When it was her turn to ask questions, Lila Rose pressed Frances Kissling on the core inconsistencies of her position.


Rose began with a straightforward challenge: “Do children in the womb have any value?”


Kissling answered: “Yes, I think that they do. I think that all life has value. What that value is is complicated. They have the value of —” (she gestured with air quotes) “being. They exist, that is enough to give them value.”


Rose then asked: “Does the newborn child have less value than the adult woman?”


Kissling replied: “No.”


Rose followed up: “Why is that?”


Kissling responded bluntly: “Because it’s born.”


Rose pressed further: “So you are attaching the value to birth and not consciousness?”


Kissling admitted: “In some instances, yes.”


Rose challenged this: “Why? Why is birth the defining line?”


Kissling pushed back: “Why is consciousness? There are things that can be done for the newborn outside of the body of the woman that cannot be done for that entity, that fetus, that embryo which is inside her body. That in and of itself is an important distinction. Location.”


Rose clarified the implication: “So would it be your position then, that because the baby is in the body of the mother, the mother should be permitted to, at any juncture, at will, have an abortion?”


Kissling hesitated: “At any stage of pregnancy? No. I am particularly happy with the framework that was originally developed in Roe v. Wade.”


She then explained the trimester framework, describing how Roe divided pregnancy into three stages and limited states from prohibiting abortion until later in pregnancy.


Rose pressed her once more: “Why do you think different trimesters are morally different when it comes to killing the baby?”


The audio was distorted during Kissling’s reply, but Rose restated what she believed she heard: that “developmental abilities determine and confer more legal protections.” Unfortunately, the poor audio quality made it impossible to capture a full response.


Even so, this exchange revealed the weakness of Kissling’s framework. By attaching human rights to location or developmental stage, she reduced the value of life to arbitrary categories, whereas Rose consistently argued that human dignity and protection begin at conception.



Closing Remarks


At the end of the evening, both women offered closing statements that summed up their arguments and sought to leave a final impression on the audience. I would encourage you to watch it (beginning at 1:09:04)


Lila Rose:

"If we want a brighter future. If we want justice. If we not only want life, but a lifetime of choices, we must not pit the woman against the child."

Frances Kissling:

"The reality of the world that we live in. Throughout the world, through Gaza, through the Ukraine and onward and onward relative to that, is that every human life does not have equal value. Should it have equal value? Yes, in a way it should. But then you get into philosophy and you get into thought experiments."
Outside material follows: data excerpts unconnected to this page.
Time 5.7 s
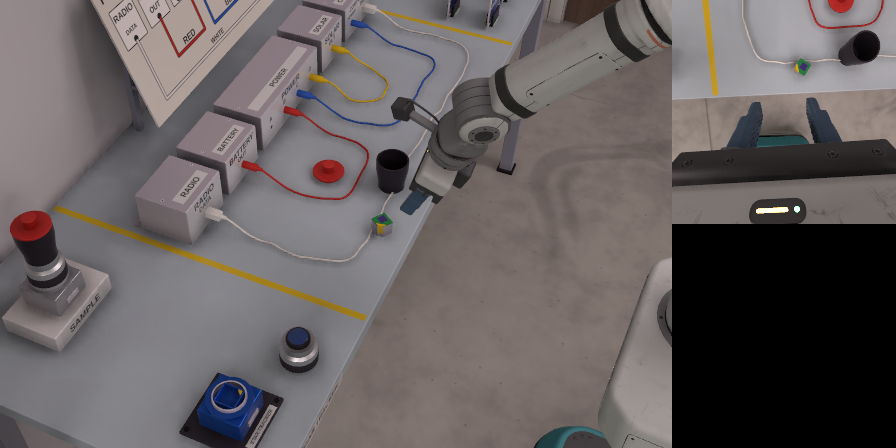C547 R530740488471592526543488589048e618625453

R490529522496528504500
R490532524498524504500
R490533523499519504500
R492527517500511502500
Audience and Campus Reaction


Observers described Rose’s approach as clear, compelling, and persuasive. Students commented that her arguments were not narrowly religious but accessible to anyone, grounded in logic and moral clarity.


Catholic News Agency reported that some in the audience felt Rose “swept the floor” in terms of coherence and confidence. Even the event organizer was reportedly surprised at how decisively the crowd sided with life.



Why This Debate Matters


This exchange reveals more than just a single win for the pro-life movement. It demonstrates:


  • That important conversations on abortion can take place in respected academic settings.
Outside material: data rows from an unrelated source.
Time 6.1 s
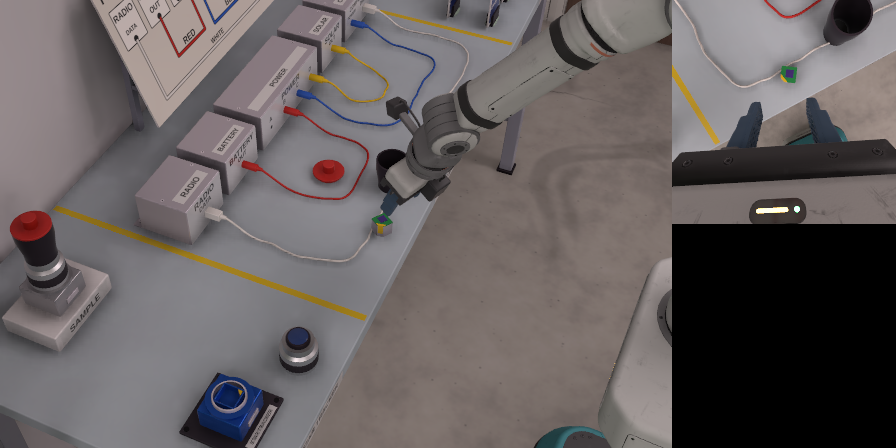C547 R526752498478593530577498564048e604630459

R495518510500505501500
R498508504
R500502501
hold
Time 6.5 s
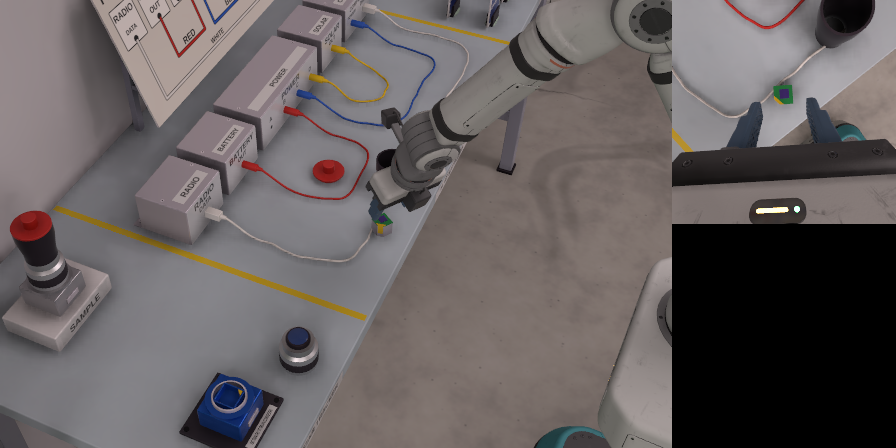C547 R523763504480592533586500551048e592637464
  • That even in environments often assumed hostile to the pro-life cause, truth has the power to persuade.


  • That young people are open to hearing arguments about human dignity and the value of life.




The Rose vs. Kissling debate was more than a clash of ideas, it was a reminder that truth spoken with conviction can change hearts and minds. Lila Rose’s victory shows that the pro-life message is not only morally right but intellectually compelling.


For all who care about justice and human dignity, this debate is a call to continue speaking boldly, with compassion, until every child is recognized as the human being they are, worthy of life and protection.